Thursday, April 13, 2006

Coast on by
Check out Coast on Maori TV tonight at 9.30pm - they've got an interview with Damian Marley (Son of Bob) and the interviewer is Ahmen Mahal (Son of Taj Mahal) . Their fathers were friends, but never collaborated together. Ahmen sings with Rhombus and has a bunch of crazy-ass aliases, like Olmecha Supreme, Murk108 and Imon Star. Check it.


I spent a thoroughly enjoyable few a hours last night at the Red Bull Studio, listening to Wajeed of Detroit's Platinum Pied Pipers talk about his musical experiences. He also did some hands-on production with the MPC, and I got to talk with him about remixes, which was cool. I've got three of em coming up soon, more on that later.

You can check out Wajeed's talk at last year's Red Bull Music Academy in Seattle over here - big video file (interviewer is Fat Freddy's Toby Laing), or text transcript for you low-fi cats. Entries for this year's Red Bull Music Academy have just opened, keep an eye out for application forms at your favorite record store - it comes with a cool CDRom of some of last years interviews. If you can't find it, check the Red Bull Academy site for your local rep's contact details.

Wajeed is in town for a gig - catch him DJing tonight along with Prefuse 73 at Galatos.

SNIP... from Red Bull Seattle lecture...
"My dad said if you want to be really, really good at something, if you want to be great, lock yourself in your room and do that thing for one year. And that’s what I did. I took my MPC and all these records that I’d collected all these years. I knew what every break was because I was a DJ. I knew like Paul McCartney or The Beatles, I knew records like the back of my hand, and I locked myself in my apartment for a year.

It started almost as a dare. Jay Dee had this beat machine [an MPC 2000] laying in his basement, and ?uestlove[The Roots] had broken the beat machine. He’d got some disc tangled up in it, I don’ know. But it started as a dare. “Yo, if you can get that disc out of there you can take this machine home and use it.” So I took it as a challenge. Great, ok, I got the disc out and he was: “Great, take it home.”

So I took it home for a weekend, no manual or anything, just based on ‘alright, I’m going to make this thing work’. So I made four tracks and left a message on Jay Dee’s voicemail, saying: “This is what I did, I know it’s kind of wack but check it.” So I played them on his answering machine and he called me back immediately. “What was that?” I was: “That’s just something I was messing around with.” “That’s pretty good man, play it again.” I was thinking I might have something here, let me re-evaluate this.

So after that I had the encouragement from my crew. “Yo, you could really do some things with this.” I locked myself in my apartment for a year.
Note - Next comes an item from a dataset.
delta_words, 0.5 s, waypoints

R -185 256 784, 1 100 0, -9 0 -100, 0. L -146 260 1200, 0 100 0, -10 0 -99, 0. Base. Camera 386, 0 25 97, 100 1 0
No, I’m telling you man, I had this big willie lumberjack beard. It was wild! So I locked myself in my apartment for a year, every day, chopping up records. My schedule would be getting up late afternoon because I’d always be up late at night, into the morning.
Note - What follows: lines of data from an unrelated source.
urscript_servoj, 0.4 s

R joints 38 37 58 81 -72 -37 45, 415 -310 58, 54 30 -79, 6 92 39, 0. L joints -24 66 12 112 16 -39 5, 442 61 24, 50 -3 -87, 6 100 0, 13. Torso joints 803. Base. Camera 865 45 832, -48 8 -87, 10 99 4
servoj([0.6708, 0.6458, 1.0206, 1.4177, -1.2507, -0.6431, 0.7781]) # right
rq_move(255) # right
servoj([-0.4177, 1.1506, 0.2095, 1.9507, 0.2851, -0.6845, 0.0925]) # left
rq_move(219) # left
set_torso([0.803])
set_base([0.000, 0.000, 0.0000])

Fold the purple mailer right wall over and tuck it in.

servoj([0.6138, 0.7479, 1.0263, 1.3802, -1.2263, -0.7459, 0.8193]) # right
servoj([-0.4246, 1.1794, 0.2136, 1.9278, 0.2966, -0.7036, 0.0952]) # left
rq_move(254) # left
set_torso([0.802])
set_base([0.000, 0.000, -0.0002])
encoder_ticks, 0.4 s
So I’d say: “You knock out two beats and you can get a glass of water.” For real. I’d have this military voice in my ear telling me to knock out these two beats so I could get a glass of water. I’d be thirsty, thinking: “Damn man, I’ve got to knock out these beats fast.” So I’d knock out two tracks and before I could get up the voice would say: “Ok, make another one, then you can get the glass of water.”


Wajeed told this story last night, and added that he got that stuck disc out in about 5 seconds flat, cos he'd been to college - he went for 7 years, and studied a variety of things, including doing jewellery, so he had excellent steady fingers etc.